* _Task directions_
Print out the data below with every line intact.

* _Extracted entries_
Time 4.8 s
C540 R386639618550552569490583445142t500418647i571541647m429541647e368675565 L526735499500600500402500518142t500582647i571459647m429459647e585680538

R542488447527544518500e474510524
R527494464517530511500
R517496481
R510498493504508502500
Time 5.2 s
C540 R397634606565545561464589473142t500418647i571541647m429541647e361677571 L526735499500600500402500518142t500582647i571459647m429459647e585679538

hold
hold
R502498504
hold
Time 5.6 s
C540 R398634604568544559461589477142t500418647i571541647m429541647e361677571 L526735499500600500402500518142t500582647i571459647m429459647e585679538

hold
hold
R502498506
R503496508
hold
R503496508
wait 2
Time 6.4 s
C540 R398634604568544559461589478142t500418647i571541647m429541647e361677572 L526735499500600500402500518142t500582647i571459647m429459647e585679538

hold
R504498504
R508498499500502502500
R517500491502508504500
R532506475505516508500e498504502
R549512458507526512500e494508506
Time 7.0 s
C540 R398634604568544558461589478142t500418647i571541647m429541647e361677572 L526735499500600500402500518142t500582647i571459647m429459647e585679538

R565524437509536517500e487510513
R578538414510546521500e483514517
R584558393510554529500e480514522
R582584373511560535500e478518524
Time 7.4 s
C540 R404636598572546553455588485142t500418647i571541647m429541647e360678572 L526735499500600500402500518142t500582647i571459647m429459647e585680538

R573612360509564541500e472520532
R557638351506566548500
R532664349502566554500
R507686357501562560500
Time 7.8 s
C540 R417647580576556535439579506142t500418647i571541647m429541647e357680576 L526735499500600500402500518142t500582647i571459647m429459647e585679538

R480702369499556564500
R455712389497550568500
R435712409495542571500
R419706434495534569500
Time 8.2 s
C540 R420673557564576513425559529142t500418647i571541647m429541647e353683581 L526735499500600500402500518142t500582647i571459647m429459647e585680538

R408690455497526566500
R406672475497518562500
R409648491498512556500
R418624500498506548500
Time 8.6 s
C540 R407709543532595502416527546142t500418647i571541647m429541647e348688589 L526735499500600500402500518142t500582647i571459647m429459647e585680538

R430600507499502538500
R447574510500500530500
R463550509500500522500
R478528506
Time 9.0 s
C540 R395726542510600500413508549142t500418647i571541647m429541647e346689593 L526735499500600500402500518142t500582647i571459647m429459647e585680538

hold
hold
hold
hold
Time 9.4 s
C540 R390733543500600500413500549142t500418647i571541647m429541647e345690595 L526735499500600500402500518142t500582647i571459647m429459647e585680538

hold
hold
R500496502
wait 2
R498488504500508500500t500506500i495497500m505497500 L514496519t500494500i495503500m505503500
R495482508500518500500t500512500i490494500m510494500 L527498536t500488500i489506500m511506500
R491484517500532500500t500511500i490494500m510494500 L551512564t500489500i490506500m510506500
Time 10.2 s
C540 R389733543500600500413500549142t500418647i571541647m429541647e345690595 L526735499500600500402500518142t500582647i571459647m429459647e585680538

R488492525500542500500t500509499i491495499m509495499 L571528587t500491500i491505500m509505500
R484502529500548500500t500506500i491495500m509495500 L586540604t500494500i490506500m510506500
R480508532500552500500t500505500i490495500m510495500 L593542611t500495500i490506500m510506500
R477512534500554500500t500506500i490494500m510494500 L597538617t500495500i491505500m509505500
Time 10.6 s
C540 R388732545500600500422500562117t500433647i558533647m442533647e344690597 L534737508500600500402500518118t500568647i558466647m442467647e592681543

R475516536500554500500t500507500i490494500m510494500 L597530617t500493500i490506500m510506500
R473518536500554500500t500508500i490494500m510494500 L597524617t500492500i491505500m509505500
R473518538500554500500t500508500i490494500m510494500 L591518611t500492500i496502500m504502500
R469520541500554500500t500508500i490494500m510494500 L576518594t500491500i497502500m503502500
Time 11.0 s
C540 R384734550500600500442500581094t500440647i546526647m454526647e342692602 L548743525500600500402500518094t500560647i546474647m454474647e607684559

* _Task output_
Time 4.8 s
C540 R386639618550552569490583445142t500418647i571541647m429541647e368675565 L526735499500600500402500518142t500582647i571459647m429459647e585680538

R542488447527544518500e474510524
R527494464517530511500
R517496481
R510498493504508502500
Time 5.2 s
C540 R397634606565545561464589473142t500418647i571541647m429541647e361677571 L526735499500600500402500518142t500582647i571459647m429459647e585679538

hold
hold
R502498504
hold
Time 5.6 s
C540 R398634604568544559461589477142t500418647i571541647m429541647e361677571 L526735499500600500402500518142t500582647i571459647m429459647e585679538

hold
hold
R502498506
R503496508
hold
R503496508
wait 2
Time 6.4 s
C540 R398634604568544559461589478142t500418647i571541647m429541647e361677572 L526735499500600500402500518142t500582647i571459647m429459647e585679538

hold
R504498504
R508498499500502502500
R517500491502508504500
R532506475505516508500e498504502
R549512458507526512500e494508506
Time 7.0 s
C540 R398634604568544558461589478142t500418647i571541647m429541647e361677572 L526735499500600500402500518142t500582647i571459647m429459647e585679538

R565524437509536517500e487510513
R578538414510546521500e483514517
R584558393510554529500e480514522
R582584373511560535500e478518524
Time 7.4 s
C540 R404636598572546553455588485142t500418647i571541647m429541647e360678572 L526735499500600500402500518142t500582647i571459647m429459647e585680538

R573612360509564541500e472520532
R557638351506566548500
R532664349502566554500
R507686357501562560500
Time 7.8 s
C540 R417647580576556535439579506142t500418647i571541647m429541647e357680576 L526735499500600500402500518142t500582647i571459647m429459647e585679538

R480702369499556564500
R455712389497550568500
R435712409495542571500
R419706434495534569500
Time 8.2 s
C540 R420673557564576513425559529142t500418647i571541647m429541647e353683581 L526735499500600500402500518142t500582647i571459647m429459647e585680538

R408690455497526566500
R406672475497518562500
R409648491498512556500
R418624500498506548500
Time 8.6 s
C540 R407709543532595502416527546142t500418647i571541647m429541647e348688589 L526735499500600500402500518142t500582647i571459647m429459647e585680538

R430600507499502538500
R447574510500500530500
R463550509500500522500
R478528506
Time 9.0 s
C540 R395726542510600500413508549142t500418647i571541647m429541647e346689593 L526735499500600500402500518142t500582647i571459647m429459647e585680538

hold
hold
hold
hold
Time 9.4 s
C540 R390733543500600500413500549142t500418647i571541647m429541647e345690595 L526735499500600500402500518142t500582647i571459647m429459647e585680538

hold
hold
R500496502
wait 2
R498488504500508500500t500506500i495497500m505497500 L514496519t500494500i495503500m505503500
R495482508500518500500t500512500i490494500m510494500 L527498536t500488500i489506500m511506500
R491484517500532500500t500511500i490494500m510494500 L551512564t500489500i490506500m510506500
Time 10.2 s
C540 R389733543500600500413500549142t500418647i571541647m429541647e345690595 L526735499500600500402500518142t500582647i571459647m429459647e585680538

R488492525500542500500t500509499i491495499m509495499 L571528587t500491500i491505500m509505500
R484502529500548500500t500506500i491495500m509495500 L586540604t500494500i490506500m510506500
R480508532500552500500t500505500i490495500m510495500 L593542611t500495500i490506500m510506500
R477512534500554500500t500506500i490494500m510494500 L597538617t500495500i491505500m509505500
Time 10.6 s
C540 R388732545500600500422500562117t500433647i558533647m442533647e344690597 L534737508500600500402500518118t500568647i558466647m442467647e592681543

R475516536500554500500t500507500i490494500m510494500 L597530617t500493500i490506500m510506500
R473518536500554500500t500508500i490494500m510494500 L597524617t500492500i491505500m509505500
R473518538500554500500t500508500i490494500m510494500 L591518611t500492500i496502500m504502500
R469520541500554500500t500508500i490494500m510494500 L576518594t500491500i497502500m503502500
Time 11.0 s
C540 R384734550500600500442500581094t500440647i546526647m454526647e342692602 L548743525500600500402500518094t500560647i546474647m454474647e607684559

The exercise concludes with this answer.